Key Takeaways
- Mushroom networks fire voltage spikes that travel consistently in one direction.
- Scrambling the timing destroys the pattern, proving it’s biological, not noise.
- The same signalling logic that brains rely on may be over a billion years old.
A neuron fires in milliseconds. A fungal thread takes three minutes to pass the same kind of message across two centimeters of wood shavings. The difference in speed is staggering, roughly 40 million-fold. But the underlying principle is the same: an electrical signal starts at one point and travels, directionally, to another. If that sounds like a coincidence, consider the timeline. Fungi and animals share a common ancestor that lived over a billion years ago, long before anything resembling a brain existed. The question isn’t whether neurons are impressive. They are. The question is whether they invented directional electrical signalling, or inherited it.

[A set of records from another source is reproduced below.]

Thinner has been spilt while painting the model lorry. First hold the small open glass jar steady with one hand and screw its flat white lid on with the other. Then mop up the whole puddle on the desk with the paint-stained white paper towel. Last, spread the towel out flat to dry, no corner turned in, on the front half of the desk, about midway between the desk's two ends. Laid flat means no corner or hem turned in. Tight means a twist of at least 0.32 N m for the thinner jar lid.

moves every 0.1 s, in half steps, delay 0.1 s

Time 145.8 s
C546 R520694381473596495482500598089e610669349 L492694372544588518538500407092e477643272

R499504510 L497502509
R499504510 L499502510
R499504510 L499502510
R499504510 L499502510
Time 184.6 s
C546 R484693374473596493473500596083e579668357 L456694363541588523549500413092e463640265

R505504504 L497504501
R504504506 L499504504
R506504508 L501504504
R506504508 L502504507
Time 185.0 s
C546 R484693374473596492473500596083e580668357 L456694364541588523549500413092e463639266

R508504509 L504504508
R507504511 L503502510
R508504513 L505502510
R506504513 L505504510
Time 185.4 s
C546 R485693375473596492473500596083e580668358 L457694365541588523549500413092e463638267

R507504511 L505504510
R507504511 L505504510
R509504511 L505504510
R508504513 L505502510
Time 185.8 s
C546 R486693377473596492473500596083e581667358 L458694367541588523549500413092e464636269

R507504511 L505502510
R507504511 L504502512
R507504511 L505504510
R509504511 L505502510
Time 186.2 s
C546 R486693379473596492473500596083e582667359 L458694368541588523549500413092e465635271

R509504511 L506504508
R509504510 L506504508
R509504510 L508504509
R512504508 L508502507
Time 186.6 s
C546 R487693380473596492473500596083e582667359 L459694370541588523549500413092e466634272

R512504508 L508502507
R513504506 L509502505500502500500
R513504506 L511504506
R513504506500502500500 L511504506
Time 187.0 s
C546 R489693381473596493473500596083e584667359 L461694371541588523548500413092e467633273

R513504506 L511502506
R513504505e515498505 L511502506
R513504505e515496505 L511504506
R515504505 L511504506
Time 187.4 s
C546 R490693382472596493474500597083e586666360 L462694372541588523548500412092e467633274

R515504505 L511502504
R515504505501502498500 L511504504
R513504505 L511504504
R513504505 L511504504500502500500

A new study by Andrew Adamatzky, a researcher at UWE Bristol, published in Scientific Reports, offers evidence for the inheritance theory. Adamatzky spent fifteen days recording the electrical activity of oyster mushrooms, Pleurotus ostreatus, the common edible variety you’d find in a grocery store. What he discovered is that fungi electrical signals don’t just flicker randomly. They propagate through the fungal network in one consistent direction, at a measurable speed, with a structure that disappears when you scramble the biological timing.
Fungi now join plants and slime molds in a growing catalogue of brainless organisms that can send electrical messages across their bodies. And because fungi split from the animal lineage so long ago, the capacity for this kind of signalling may be something life figured out well before it figured out nerves.
Adamatzky describes the mycelium as “a spatially extended excitable medium in which electrical signals propagate as ionic waves.”
The speed is telling. At 40 centimeters per hour, fungal propagation sits in the same range as ionic and calcium waves in plants and slime molds. All of these are incomparably slower than nerve conduction. But they share the same functional architecture: a signal that starts somewhere, moves directionally, and arrives somewhere else with a predictable delay. “Information is not encoded in fast all-or-none impulses but in the timing, duration, and spatial progression of slow electrical events.” writes Adamatzky.